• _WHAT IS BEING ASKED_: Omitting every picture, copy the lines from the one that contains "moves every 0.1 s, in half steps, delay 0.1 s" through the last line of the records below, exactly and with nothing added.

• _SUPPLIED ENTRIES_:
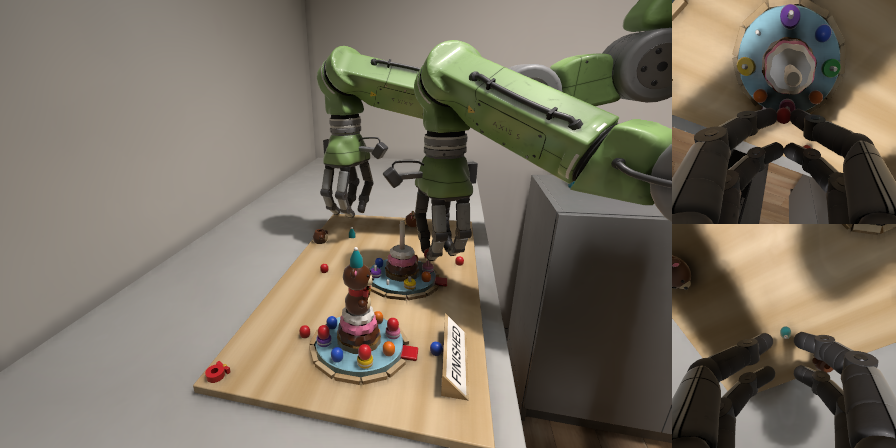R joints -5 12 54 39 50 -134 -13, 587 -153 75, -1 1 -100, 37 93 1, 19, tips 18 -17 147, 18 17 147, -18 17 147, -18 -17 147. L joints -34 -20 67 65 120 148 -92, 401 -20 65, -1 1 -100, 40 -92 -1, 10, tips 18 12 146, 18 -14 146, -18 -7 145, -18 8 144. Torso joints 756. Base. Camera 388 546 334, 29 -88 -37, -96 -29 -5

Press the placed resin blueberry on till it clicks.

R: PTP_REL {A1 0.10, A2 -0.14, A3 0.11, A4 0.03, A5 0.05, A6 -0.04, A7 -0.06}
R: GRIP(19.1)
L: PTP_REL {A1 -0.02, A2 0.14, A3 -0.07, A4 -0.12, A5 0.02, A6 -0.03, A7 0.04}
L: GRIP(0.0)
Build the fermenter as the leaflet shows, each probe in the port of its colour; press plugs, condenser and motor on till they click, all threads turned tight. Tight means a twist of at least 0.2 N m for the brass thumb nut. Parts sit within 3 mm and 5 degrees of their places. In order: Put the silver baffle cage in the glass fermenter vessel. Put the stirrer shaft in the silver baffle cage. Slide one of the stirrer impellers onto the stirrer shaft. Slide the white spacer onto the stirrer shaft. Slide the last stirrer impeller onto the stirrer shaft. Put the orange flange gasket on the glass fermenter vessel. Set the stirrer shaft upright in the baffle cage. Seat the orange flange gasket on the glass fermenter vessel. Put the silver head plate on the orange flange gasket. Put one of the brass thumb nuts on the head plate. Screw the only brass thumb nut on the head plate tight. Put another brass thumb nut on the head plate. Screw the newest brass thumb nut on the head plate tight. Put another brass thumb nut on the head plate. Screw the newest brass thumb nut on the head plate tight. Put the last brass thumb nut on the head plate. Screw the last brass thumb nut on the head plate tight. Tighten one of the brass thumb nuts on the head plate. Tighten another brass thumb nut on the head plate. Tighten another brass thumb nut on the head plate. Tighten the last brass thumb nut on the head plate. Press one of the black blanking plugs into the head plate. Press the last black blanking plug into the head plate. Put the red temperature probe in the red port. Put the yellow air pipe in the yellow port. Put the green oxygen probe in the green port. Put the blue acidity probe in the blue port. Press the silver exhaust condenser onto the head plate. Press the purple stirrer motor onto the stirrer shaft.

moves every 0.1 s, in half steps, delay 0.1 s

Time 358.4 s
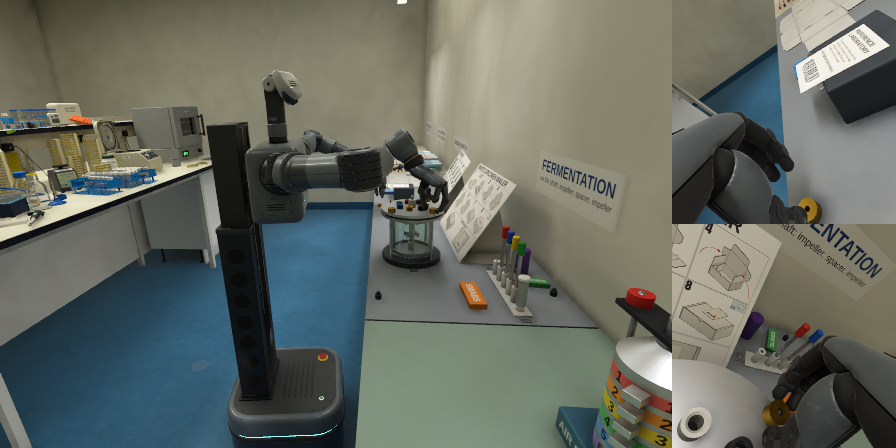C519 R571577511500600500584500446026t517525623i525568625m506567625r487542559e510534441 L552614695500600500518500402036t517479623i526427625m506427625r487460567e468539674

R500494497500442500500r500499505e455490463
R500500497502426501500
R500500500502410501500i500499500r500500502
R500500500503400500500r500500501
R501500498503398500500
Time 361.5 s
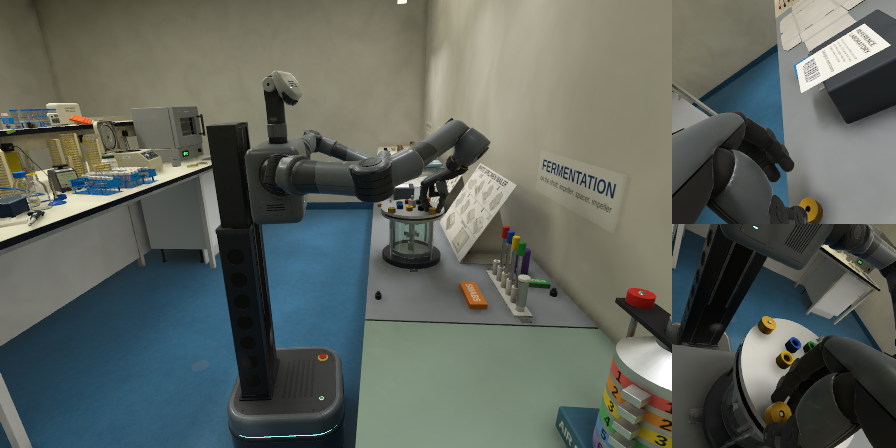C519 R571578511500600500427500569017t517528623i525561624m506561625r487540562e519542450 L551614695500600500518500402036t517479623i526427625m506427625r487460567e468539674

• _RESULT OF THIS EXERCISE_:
moves every 0.1 s, in half steps, delay 0.1 s

Time 358.4 s
C519 R571577511500600500584500446026t517525623i525568625m506567625r487542559e510534441 L552614695500600500518500402036t517479623i526427625m506427625r487460567e468539674

R500494497500442500500r500499505e455490463
R500500497502426501500
R500500500502410501500i500499500r500500502
R500500500503400500500r500500501
R501500498503398500500
Time 361.5 s
C519 R571578511500600500427500569017t517528623i525561624m506561625r487540562e519542450 L551614695500600500518500402036t517479623i526427625m506427625r487460567e468539674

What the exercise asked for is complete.